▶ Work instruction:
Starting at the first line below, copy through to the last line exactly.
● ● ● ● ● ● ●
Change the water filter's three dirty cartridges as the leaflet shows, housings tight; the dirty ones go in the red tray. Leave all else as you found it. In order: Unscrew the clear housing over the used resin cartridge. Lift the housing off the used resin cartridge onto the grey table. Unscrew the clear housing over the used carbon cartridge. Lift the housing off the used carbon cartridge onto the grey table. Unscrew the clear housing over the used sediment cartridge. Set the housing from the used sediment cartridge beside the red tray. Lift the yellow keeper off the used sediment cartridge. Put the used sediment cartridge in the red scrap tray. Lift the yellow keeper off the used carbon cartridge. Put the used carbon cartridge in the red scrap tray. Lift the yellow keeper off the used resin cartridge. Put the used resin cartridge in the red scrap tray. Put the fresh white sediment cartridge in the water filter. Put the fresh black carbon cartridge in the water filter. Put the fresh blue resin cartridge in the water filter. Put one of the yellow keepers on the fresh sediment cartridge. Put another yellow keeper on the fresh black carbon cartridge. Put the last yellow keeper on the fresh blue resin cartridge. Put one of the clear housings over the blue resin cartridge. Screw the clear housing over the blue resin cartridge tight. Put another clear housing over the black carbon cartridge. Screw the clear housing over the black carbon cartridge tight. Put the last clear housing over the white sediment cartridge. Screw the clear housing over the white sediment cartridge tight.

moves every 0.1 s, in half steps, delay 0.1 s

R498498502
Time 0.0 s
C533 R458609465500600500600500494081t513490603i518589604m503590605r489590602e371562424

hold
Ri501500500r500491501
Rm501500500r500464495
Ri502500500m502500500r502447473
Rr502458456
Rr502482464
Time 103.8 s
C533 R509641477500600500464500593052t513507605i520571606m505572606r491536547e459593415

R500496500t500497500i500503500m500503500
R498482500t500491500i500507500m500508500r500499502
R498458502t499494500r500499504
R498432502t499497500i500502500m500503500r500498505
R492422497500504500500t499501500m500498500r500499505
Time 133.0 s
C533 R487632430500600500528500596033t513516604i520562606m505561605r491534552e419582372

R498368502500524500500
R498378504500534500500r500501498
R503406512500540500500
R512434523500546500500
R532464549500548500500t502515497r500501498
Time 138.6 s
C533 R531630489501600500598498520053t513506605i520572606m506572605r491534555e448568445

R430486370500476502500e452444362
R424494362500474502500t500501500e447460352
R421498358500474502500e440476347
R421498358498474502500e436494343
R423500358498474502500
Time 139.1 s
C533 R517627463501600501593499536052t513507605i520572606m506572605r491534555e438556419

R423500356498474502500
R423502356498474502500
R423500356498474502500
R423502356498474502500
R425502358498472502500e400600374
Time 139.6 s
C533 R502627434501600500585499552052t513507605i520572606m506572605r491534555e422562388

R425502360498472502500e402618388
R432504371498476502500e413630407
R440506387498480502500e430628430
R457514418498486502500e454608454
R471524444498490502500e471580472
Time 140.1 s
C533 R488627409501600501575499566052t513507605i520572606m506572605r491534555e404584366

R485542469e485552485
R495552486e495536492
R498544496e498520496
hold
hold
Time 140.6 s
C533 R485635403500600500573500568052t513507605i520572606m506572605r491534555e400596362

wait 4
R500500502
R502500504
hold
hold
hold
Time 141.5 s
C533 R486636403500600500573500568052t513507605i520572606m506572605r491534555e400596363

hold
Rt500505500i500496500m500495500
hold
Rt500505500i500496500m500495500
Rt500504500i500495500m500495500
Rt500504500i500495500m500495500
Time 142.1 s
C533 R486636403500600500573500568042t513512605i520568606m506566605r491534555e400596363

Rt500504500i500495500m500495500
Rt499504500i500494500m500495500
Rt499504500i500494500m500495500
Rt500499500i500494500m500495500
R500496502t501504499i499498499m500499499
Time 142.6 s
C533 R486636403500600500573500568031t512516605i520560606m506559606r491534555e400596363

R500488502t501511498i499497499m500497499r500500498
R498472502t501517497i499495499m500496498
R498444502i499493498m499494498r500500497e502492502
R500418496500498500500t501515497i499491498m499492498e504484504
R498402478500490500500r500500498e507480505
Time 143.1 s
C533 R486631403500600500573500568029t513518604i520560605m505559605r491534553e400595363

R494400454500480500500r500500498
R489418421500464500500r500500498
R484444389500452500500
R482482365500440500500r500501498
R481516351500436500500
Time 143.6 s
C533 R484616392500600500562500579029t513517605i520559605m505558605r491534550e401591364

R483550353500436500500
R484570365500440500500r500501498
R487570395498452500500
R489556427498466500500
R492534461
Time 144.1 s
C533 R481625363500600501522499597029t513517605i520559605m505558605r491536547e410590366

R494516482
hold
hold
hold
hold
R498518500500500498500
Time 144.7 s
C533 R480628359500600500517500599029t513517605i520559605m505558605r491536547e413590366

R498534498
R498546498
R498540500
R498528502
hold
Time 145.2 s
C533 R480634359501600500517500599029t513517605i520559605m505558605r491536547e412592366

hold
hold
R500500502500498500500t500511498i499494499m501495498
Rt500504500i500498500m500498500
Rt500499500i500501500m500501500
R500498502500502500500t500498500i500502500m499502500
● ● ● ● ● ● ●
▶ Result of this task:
Change the water filter's three dirty cartridges as the leaflet shows, housings tight; the dirty ones go in the red tray. Leave all else as you found it. In order: Unscrew the clear housing over the used resin cartridge. Lift the housing off the used resin cartridge onto the grey table. Unscrew the clear housing over the used carbon cartridge. Lift the housing off the used carbon cartridge onto the grey table. Unscrew the clear housing over the used sediment cartridge. Set the housing from the used sediment cartridge beside the red tray. Lift the yellow keeper off the used sediment cartridge. Put the used sediment cartridge in the red scrap tray. Lift the yellow keeper off the used carbon cartridge. Put the used carbon cartridge in the red scrap tray. Lift the yellow keeper off the used resin cartridge. Put the used resin cartridge in the red scrap tray. Put the fresh white sediment cartridge in the water filter. Put the fresh black carbon cartridge in the water filter. Put the fresh blue resin cartridge in the water filter. Put one of the yellow keepers on the fresh sediment cartridge. Put another yellow keeper on the fresh black carbon cartridge. Put the last yellow keeper on the fresh blue resin cartridge. Put one of the clear housings over the blue resin cartridge. Screw the clear housing over the blue resin cartridge tight. Put another clear housing over the black carbon cartridge. Screw the clear housing over the black carbon cartridge tight. Put the last clear housing over the white sediment cartridge. Screw the clear housing over the white sediment cartridge tight.

moves every 0.1 s, in half steps, delay 0.1 s

R498498502
Time 0.0 s
C533 R458609465500600500600500494081t513490603i518589604m503590605r489590602e371562424

hold
Ri501500500r500491501
Rm501500500r500464495
Ri502500500m502500500r502447473
Rr502458456
Rr502482464
Time 103.8 s
C533 R509641477500600500464500593052t513507605i520571606m505572606r491536547e459593415

R500496500t500497500i500503500m500503500
R498482500t500491500i500507500m500508500r500499502
R498458502t499494500r500499504
R498432502t499497500i500502500m500503500r500498505
R492422497500504500500t499501500m500498500r500499505
Time 133.0 s
C533 R487632430500600500528500596033t513516604i520562606m505561605r491534552e419582372

R498368502500524500500
R498378504500534500500r500501498
R503406512500540500500
R512434523500546500500
R532464549500548500500t502515497r500501498
Time 138.6 s
C533 R531630489501600500598498520053t513506605i520572606m506572605r491534555e448568445

R430486370500476502500e452444362
R424494362500474502500t500501500e447460352
R421498358500474502500e440476347
R421498358498474502500e436494343
R423500358498474502500
Time 139.1 s
C533 R517627463501600501593499536052t513507605i520572606m506572605r491534555e438556419

R423500356498474502500
R423502356498474502500
R423500356498474502500
R423502356498474502500
R425502358498472502500e400600374
Time 139.6 s
C533 R502627434501600500585499552052t513507605i520572606m506572605r491534555e422562388

R425502360498472502500e402618388
R432504371498476502500e413630407
R440506387498480502500e430628430
R457514418498486502500e454608454
R471524444498490502500e471580472
Time 140.1 s
C533 R488627409501600501575499566052t513507605i520572606m506572605r491534555e404584366

R485542469e485552485
R495552486e495536492
R498544496e498520496
hold
hold
Time 140.6 s
C533 R485635403500600500573500568052t513507605i520572606m506572605r491534555e400596362

wait 4
R500500502
R502500504
hold
hold
hold
Time 141.5 s
C533 R486636403500600500573500568052t513507605i520572606m506572605r491534555e400596363

hold
Rt500505500i500496500m500495500
hold
Rt500505500i500496500m500495500
Rt500504500i500495500m500495500
Rt500504500i500495500m500495500
Time 142.1 s
C533 R486636403500600500573500568042t513512605i520568606m506566605r491534555e400596363

Rt500504500i500495500m500495500
Rt499504500i500494500m500495500
Rt499504500i500494500m500495500
Rt500499500i500494500m500495500
R500496502t501504499i499498499m500499499
Time 142.6 s
C533 R486636403500600500573500568031t512516605i520560606m506559606r491534555e400596363

R500488502t501511498i499497499m500497499r500500498
R498472502t501517497i499495499m500496498
R498444502i499493498m499494498r500500497e502492502
R500418496500498500500t501515497i499491498m499492498e504484504
R498402478500490500500r500500498e507480505
Time 143.1 s
C533 R486631403500600500573500568029t513518604i520560605m505559605r491534553e400595363

R494400454500480500500r500500498
R489418421500464500500r500500498
R484444389500452500500
R482482365500440500500r500501498
R481516351500436500500
Time 143.6 s
C533 R484616392500600500562500579029t513517605i520559605m505558605r491534550e401591364

R483550353500436500500
R484570365500440500500r500501498
R487570395498452500500
R489556427498466500500
R492534461
Time 144.1 s
C533 R481625363500600501522499597029t513517605i520559605m505558605r491536547e410590366

R494516482
hold
hold
hold
hold
R498518500500500498500
Time 144.7 s
C533 R480628359500600500517500599029t513517605i520559605m505558605r491536547e413590366

R498534498
R498546498
R498540500
R498528502
hold
Time 145.2 s
C533 R480634359501600500517500599029t513517605i520559605m505558605r491536547e412592366

hold
hold
R500500502500498500500t500511498i499494499m501495498
Rt500504500i500498500m500498500
Rt500499500i500501500m500501500
R500498502500502500500t500498500i500502500m499502500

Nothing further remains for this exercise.